No está tomando clases. No obstante, al contrario de la época en la cual surgía dentro de las granjas de los Marineros de Seattle, se ha unido a jugadores norteamericanos que no hablan español, con el fin de retarse. “Eso me encanta”, dice Pineda.

En su vestidor, cuando no entiende algo, busca a Sabathia y al relevistaDellin Betances, sin temor a pedir ayuda. “Digo, ‘Dellin, ¿cómo se dice esto?’”.

“Tú entiendes lo que ocurre”, dice Pineda. “En tu corazón te sientes grandioso porque entiendes lo que dicen. Entiendes lo que tienes que hacer”.

Sabathia piensa que este podría ser el año en el cual el talentoso Pineda se alce con el premio Cy Young. Si Pineda puede cohesionar su habilidad, su nivel de tranquilidad lo podría ayudar.

“Cuando se está en la lomita, no importa si hablas inglés o no, tienes que lanzar la pelota”, Pineda dice con una gran risa, mostrando una libertad con el idioma con la cual simplemente no contaba unos años atrás. “Cuando se está en la loma, hay que pichear”.

Si bien el incidente en Boston es la tarjeta de presentación de Pineda, él ha crecido en su época con los Yankees, haciendo la difícil transición que es un rito en el crecimiento de muchos peloteros latinos dentro de las Grandes Ligas.

El viaje de la República Dominicana a las Grandes Ligas puede ser un viaje solitario. Y un retrasado esfuerzo por aprender inglés no ayudó a Pineda cuando se puso las rayas después de ser canjeado por Seattle.

Su inolvidable Yaguate

Mientras crecía allá en Yaguate, a una hora de Santo Domingo, Pineda gustaba de ir a clases. Su materia favorita era matemáticas. No se impartían clases de inglés. Si no fuera un pelotero profesional, Pineda piensa que probablemente sería profesor; quizás no de aritméticas, posiblemente de música.

Uno de sus pasatiempos es tocar la tambora.
Yaguate es el pueblito en el cual todos se conocen, dice Pineda.

Usa palabras como “pobre” y “humilde” para describir su crianza, pero agrega que siempre hubo comida en la mesa.

Pineda empezó a jugar al béisbol tan pronto como podía caminar, su primer bate fue el tradicional para los dominicanos: un palo de escoba. Era un niño normal.

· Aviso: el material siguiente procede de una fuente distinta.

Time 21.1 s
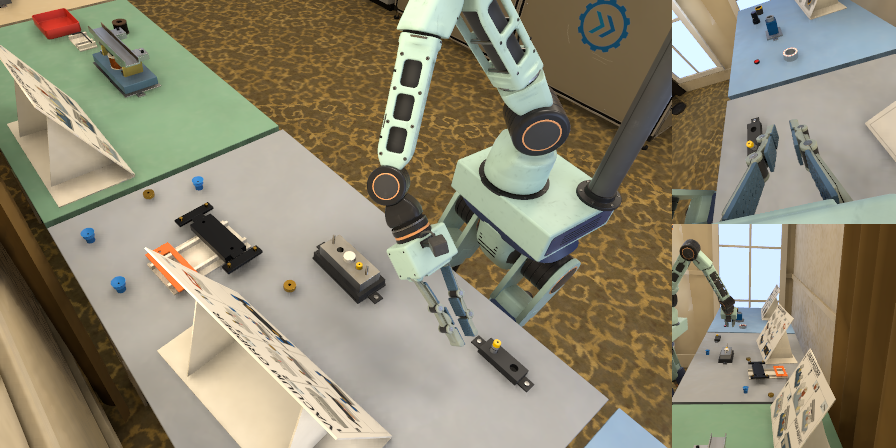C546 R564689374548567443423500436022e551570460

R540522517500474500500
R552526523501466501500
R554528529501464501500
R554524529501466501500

Pero Pineda tenía talento.

En Quisqueya, los peloteros son captados a una edad muy temprana por los buscones, quienes son agentes y gerentes callejeros.

Se escoge a los niños porque cuentan con habilidades con las cuales los buscones buscan hacer una rápida ganancia.

Se les entrena para los “tryouts” y así captar la atención de un scout de una organización de Grandes Ligas y llevarse una fortuna a casa.

Cúmulo de experiencias

Pineda ha tenido una gran cantidad de experiencias desde el momento de su firma y dejó Yaguate hace 12 años. El incidente con el alquitrán es quizás su momento más conocido, pero, por ahora esta tratando de convertirse en profesor.

“Es muy difícil”, dice Pineda. “No solo se trata del béisbol, es la vida en general. Si no entiendes inglés, no puedes tener comunicación”.